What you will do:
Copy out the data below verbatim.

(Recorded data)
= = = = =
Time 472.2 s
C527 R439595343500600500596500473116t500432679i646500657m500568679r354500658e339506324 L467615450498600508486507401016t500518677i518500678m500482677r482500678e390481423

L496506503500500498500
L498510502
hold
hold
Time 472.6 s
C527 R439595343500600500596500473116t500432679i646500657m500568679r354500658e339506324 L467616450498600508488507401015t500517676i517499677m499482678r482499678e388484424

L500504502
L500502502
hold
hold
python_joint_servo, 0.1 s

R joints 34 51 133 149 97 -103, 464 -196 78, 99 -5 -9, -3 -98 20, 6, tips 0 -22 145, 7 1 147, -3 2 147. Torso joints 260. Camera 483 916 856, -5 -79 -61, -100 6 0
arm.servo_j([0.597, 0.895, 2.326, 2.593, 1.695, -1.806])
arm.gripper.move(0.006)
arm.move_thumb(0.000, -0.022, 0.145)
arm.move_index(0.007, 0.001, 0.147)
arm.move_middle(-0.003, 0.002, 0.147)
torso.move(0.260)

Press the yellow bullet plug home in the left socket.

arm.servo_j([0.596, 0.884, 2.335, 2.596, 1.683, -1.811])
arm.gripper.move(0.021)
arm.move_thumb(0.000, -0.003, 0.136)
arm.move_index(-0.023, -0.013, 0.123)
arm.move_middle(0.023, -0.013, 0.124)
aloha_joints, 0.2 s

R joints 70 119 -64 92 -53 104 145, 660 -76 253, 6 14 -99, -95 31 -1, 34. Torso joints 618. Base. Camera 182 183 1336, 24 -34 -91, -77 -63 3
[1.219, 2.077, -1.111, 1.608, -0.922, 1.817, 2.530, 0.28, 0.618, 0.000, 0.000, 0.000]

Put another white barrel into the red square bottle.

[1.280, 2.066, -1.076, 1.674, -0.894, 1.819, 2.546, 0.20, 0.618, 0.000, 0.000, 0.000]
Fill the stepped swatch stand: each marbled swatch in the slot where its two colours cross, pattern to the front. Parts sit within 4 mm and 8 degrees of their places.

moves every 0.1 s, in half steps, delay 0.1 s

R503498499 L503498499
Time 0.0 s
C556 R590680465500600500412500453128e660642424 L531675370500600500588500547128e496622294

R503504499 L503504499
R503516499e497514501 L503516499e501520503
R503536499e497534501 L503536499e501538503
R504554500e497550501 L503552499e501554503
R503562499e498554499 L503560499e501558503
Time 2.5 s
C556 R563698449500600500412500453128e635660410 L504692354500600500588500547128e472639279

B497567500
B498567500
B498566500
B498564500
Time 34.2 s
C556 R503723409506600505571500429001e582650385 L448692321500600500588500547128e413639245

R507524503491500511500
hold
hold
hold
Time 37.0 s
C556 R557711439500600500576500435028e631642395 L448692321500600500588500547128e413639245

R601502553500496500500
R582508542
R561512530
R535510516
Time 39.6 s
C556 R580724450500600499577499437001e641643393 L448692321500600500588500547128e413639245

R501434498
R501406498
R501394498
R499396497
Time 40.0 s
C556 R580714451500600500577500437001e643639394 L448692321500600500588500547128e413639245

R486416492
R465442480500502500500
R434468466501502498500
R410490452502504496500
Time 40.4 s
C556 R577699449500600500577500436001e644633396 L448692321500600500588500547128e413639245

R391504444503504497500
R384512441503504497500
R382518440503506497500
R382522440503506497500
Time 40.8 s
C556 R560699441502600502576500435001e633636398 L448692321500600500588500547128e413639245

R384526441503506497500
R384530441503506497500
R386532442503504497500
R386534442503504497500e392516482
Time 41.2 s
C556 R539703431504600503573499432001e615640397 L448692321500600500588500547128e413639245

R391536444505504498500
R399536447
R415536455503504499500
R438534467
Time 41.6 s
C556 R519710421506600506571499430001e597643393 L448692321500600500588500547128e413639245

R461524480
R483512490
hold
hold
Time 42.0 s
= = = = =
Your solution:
Time 472.2 s
C527 R439595343500600500596500473116t500432679i646500657m500568679r354500658e339506324 L467615450498600508486507401016t500518677i518500678m500482677r482500678e390481423

L496506503500500498500
L498510502
hold
hold
Time 472.6 s
C527 R439595343500600500596500473116t500432679i646500657m500568679r354500658e339506324 L467616450498600508488507401015t500517676i517499677m499482678r482499678e388484424

L500504502
L500502502
hold
hold
python_joint_servo, 0.1 s

R joints 34 51 133 149 97 -103, 464 -196 78, 99 -5 -9, -3 -98 20, 6, tips 0 -22 145, 7 1 147, -3 2 147. Torso joints 260. Camera 483 916 856, -5 -79 -61, -100 6 0
arm.servo_j([0.597, 0.895, 2.326, 2.593, 1.695, -1.806])
arm.gripper.move(0.006)
arm.move_thumb(0.000, -0.022, 0.145)
arm.move_index(0.007, 0.001, 0.147)
arm.move_middle(-0.003, 0.002, 0.147)
torso.move(0.260)

Press the yellow bullet plug home in the left socket.

arm.servo_j([0.596, 0.884, 2.335, 2.596, 1.683, -1.811])
arm.gripper.move(0.021)
arm.move_thumb(0.000, -0.003, 0.136)
arm.move_index(-0.023, -0.013, 0.123)
arm.move_middle(0.023, -0.013, 0.124)
aloha_joints, 0.2 s

R joints 70 119 -64 92 -53 104 145, 660 -76 253, 6 14 -99, -95 31 -1, 34. Torso joints 618. Base. Camera 182 183 1336, 24 -34 -91, -77 -63 3
[1.219, 2.077, -1.111, 1.608, -0.922, 1.817, 2.530, 0.28, 0.618, 0.000, 0.000, 0.000]

Put another white barrel into the red square bottle.

[1.280, 2.066, -1.076, 1.674, -0.894, 1.819, 2.546, 0.20, 0.618, 0.000, 0.000, 0.000]
Fill the stepped swatch stand: each marbled swatch in the slot where its two colours cross, pattern to the front. Parts sit within 4 mm and 8 degrees of their places.

moves every 0.1 s, in half steps, delay 0.1 s

R503498499 L503498499
Time 0.0 s
C556 R590680465500600500412500453128e660642424 L531675370500600500588500547128e496622294

R503504499 L503504499
R503516499e497514501 L503516499e501520503
R503536499e497534501 L503536499e501538503
R504554500e497550501 L503552499e501554503
R503562499e498554499 L503560499e501558503
Time 2.5 s
C556 R563698449500600500412500453128e635660410 L504692354500600500588500547128e472639279

B497567500
B498567500
B498566500
B498564500
Time 34.2 s
C556 R503723409506600505571500429001e582650385 L448692321500600500588500547128e413639245

R507524503491500511500
hold
hold
hold
Time 37.0 s
C556 R557711439500600500576500435028e631642395 L448692321500600500588500547128e413639245

R601502553500496500500
R582508542
R561512530
R535510516
Time 39.6 s
C556 R580724450500600499577499437001e641643393 L448692321500600500588500547128e413639245

R501434498
R501406498
R501394498
R499396497
Time 40.0 s
C556 R580714451500600500577500437001e643639394 L448692321500600500588500547128e413639245

R486416492
R465442480500502500500
R434468466501502498500
R410490452502504496500
Time 40.4 s
C556 R577699449500600500577500436001e644633396 L448692321500600500588500547128e413639245

R391504444503504497500
R384512441503504497500
R382518440503506497500
R382522440503506497500
Time 40.8 s
C556 R560699441502600502576500435001e633636398 L448692321500600500588500547128e413639245

R384526441503506497500
R384530441503506497500
R386532442503504497500
R386534442503504497500e392516482
Time 41.2 s
C556 R539703431504600503573499432001e615640397 L448692321500600500588500547128e413639245

R391536444505504498500
R399536447
R415536455503504499500
R438534467
Time 41.6 s
C556 R519710421506600506571499430001e597643393 L448692321500600500588500547128e413639245

R461524480
R483512490
hold
hold
Time 42.0 s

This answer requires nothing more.